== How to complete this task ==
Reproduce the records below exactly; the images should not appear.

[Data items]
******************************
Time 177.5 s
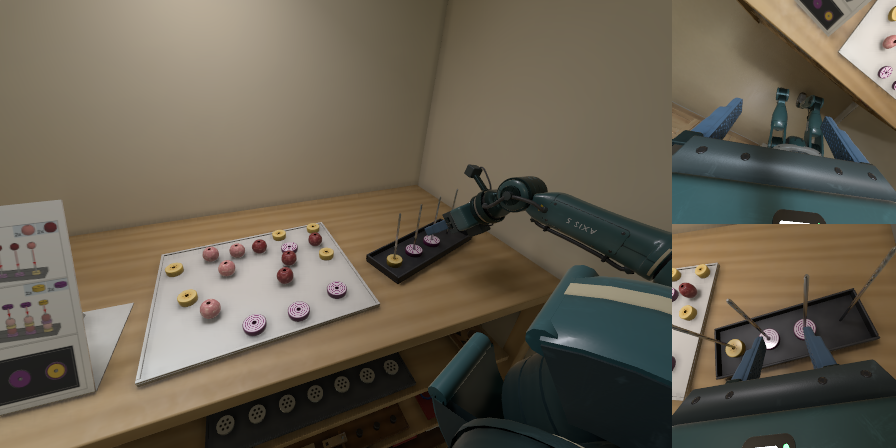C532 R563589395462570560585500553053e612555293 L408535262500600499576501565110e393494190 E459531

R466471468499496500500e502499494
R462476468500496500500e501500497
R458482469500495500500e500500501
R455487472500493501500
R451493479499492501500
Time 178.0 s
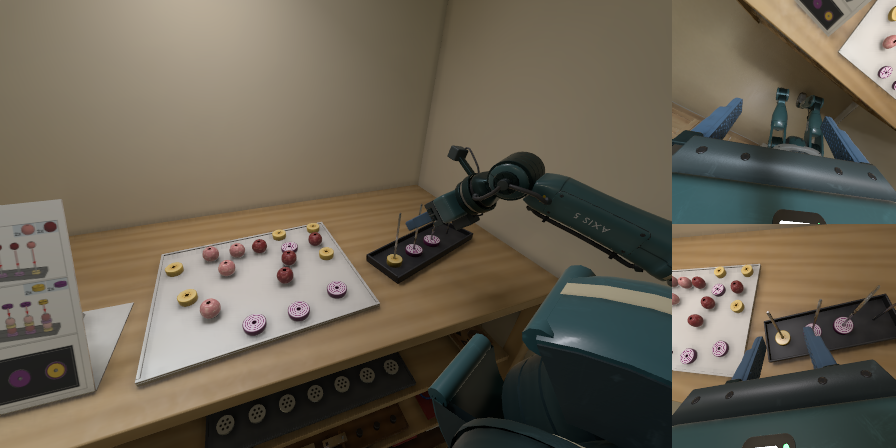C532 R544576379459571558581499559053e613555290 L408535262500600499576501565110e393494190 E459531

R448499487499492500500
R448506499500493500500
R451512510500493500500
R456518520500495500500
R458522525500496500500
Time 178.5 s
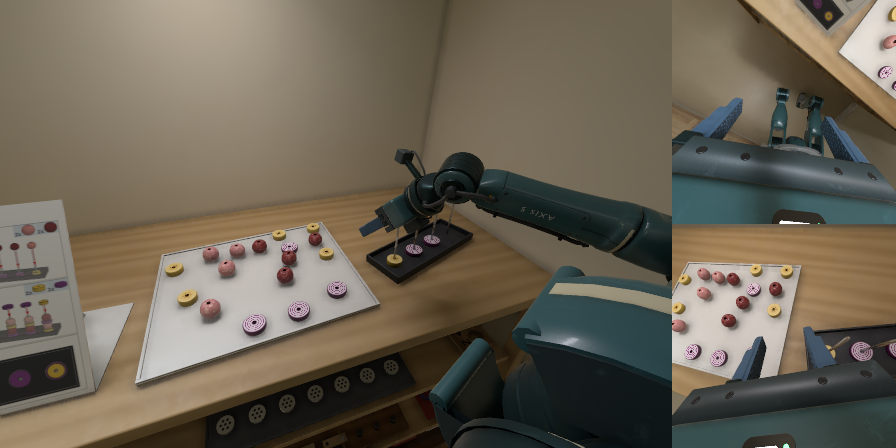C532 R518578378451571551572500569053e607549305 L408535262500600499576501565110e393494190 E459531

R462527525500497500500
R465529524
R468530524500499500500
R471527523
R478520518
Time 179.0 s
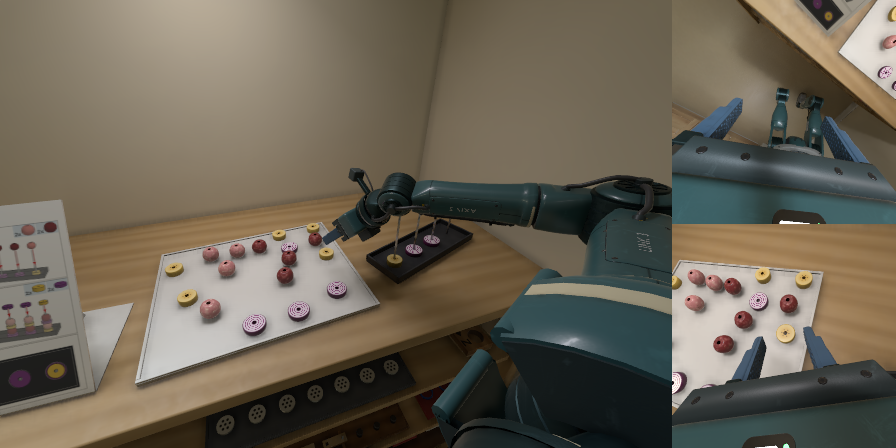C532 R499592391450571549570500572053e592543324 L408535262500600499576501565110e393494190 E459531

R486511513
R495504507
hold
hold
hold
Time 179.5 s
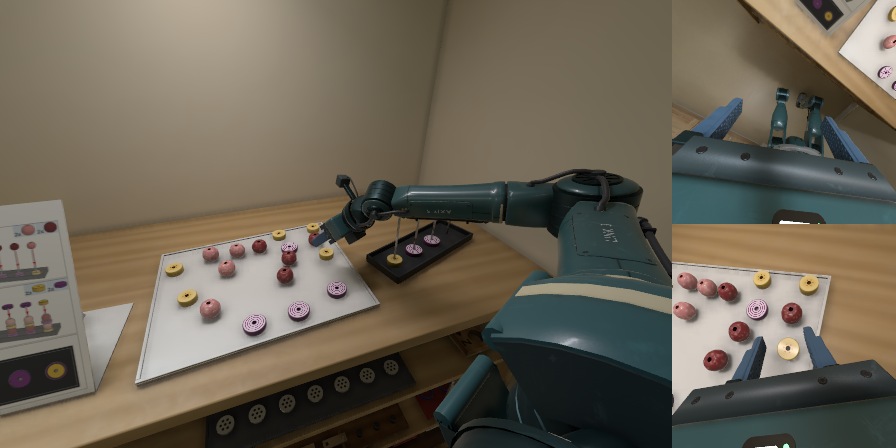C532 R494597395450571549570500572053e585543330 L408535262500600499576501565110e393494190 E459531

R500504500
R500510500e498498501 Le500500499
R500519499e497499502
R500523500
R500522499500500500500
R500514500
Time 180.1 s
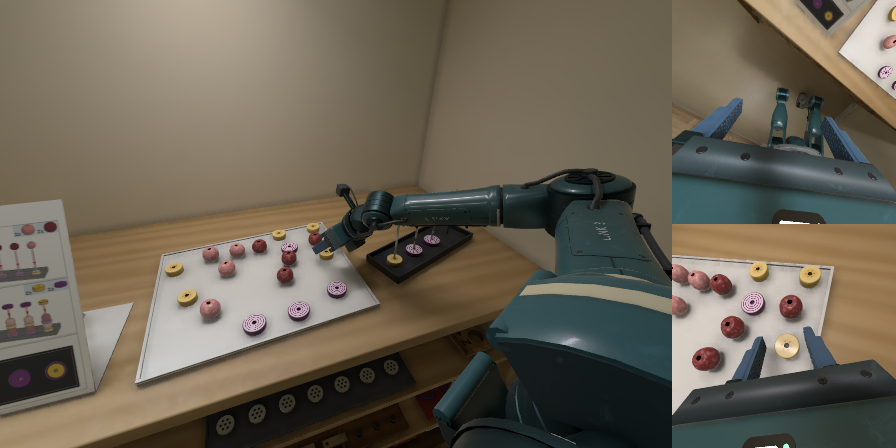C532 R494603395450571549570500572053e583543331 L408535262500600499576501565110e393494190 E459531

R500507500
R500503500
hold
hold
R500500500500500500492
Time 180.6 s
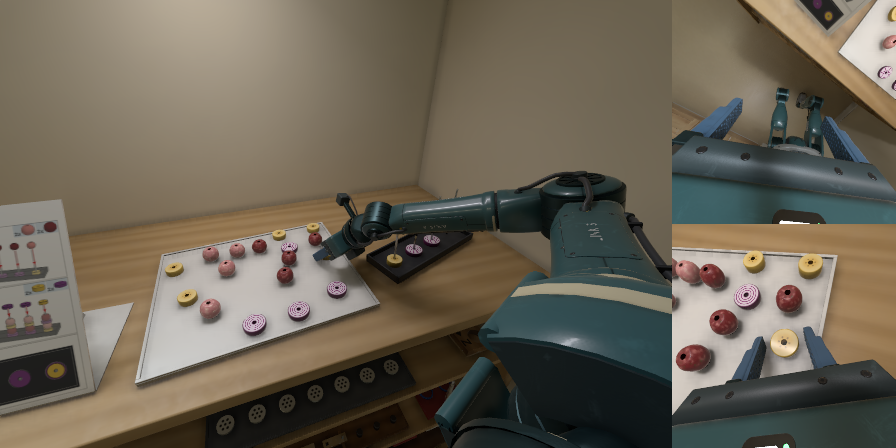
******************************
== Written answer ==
Time 177.5 s
C532 R563589395462570560585500553053e612555293 L408535262500600499576501565110e393494190 E459531

R466471468499496500500e502499494
R462476468500496500500e501500497
R458482469500495500500e500500501
R455487472500493501500
R451493479499492501500
Time 178.0 s
C532 R544576379459571558581499559053e613555290 L408535262500600499576501565110e393494190 E459531

R448499487499492500500
R448506499500493500500
R451512510500493500500
R456518520500495500500
R458522525500496500500
Time 178.5 s
C532 R518578378451571551572500569053e607549305 L408535262500600499576501565110e393494190 E459531

R462527525500497500500
R465529524
R468530524500499500500
R471527523
R478520518
Time 179.0 s
C532 R499592391450571549570500572053e592543324 L408535262500600499576501565110e393494190 E459531

R486511513
R495504507
hold
hold
hold
Time 179.5 s
C532 R494597395450571549570500572053e585543330 L408535262500600499576501565110e393494190 E459531

R500504500
R500510500e498498501 Le500500499
R500519499e497499502
R500523500
R500522499500500500500
R500514500
Time 180.1 s
C532 R494603395450571549570500572053e583543331 L408535262500600499576501565110e393494190 E459531

R500507500
R500503500
hold
hold
R500500500500500500492
Time 180.6 s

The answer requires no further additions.